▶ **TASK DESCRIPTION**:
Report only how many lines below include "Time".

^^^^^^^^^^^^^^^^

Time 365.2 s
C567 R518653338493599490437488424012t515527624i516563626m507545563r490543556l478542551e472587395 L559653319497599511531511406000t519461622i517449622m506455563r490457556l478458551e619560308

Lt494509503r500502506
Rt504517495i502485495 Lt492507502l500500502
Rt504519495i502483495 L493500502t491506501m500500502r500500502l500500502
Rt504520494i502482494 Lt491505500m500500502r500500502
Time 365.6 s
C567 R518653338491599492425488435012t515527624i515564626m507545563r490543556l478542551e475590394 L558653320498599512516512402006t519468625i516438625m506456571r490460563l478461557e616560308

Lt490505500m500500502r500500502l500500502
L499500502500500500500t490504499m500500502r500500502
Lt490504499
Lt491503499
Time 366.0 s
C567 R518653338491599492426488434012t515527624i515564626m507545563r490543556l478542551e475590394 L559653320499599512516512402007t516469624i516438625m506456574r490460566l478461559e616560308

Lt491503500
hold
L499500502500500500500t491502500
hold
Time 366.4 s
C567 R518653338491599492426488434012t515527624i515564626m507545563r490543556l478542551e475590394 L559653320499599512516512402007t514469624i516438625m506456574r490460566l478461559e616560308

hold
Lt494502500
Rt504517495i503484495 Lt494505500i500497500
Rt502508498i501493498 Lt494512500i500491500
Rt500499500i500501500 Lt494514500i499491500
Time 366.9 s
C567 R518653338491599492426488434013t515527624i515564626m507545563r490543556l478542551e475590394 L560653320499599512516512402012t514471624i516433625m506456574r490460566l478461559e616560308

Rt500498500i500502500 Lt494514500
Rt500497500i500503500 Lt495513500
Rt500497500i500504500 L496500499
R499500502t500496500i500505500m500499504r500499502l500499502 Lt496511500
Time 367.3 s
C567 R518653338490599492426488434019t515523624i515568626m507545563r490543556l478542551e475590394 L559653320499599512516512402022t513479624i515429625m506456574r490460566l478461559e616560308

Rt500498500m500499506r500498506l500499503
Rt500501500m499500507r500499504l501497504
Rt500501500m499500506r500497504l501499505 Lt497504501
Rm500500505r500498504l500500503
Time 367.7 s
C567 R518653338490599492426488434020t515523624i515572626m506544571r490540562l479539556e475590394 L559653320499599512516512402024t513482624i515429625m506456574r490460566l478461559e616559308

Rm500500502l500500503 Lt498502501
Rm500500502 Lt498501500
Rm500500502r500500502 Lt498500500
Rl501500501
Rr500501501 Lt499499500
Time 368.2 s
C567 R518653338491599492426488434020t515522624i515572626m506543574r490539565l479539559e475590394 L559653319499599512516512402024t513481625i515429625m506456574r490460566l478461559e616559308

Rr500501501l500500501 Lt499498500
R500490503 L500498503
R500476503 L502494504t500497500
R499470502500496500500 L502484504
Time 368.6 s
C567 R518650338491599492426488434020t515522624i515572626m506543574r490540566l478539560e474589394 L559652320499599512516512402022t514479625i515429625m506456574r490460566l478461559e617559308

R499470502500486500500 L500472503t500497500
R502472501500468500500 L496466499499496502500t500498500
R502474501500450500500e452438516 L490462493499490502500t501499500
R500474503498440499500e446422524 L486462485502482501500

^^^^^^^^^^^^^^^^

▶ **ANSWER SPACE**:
9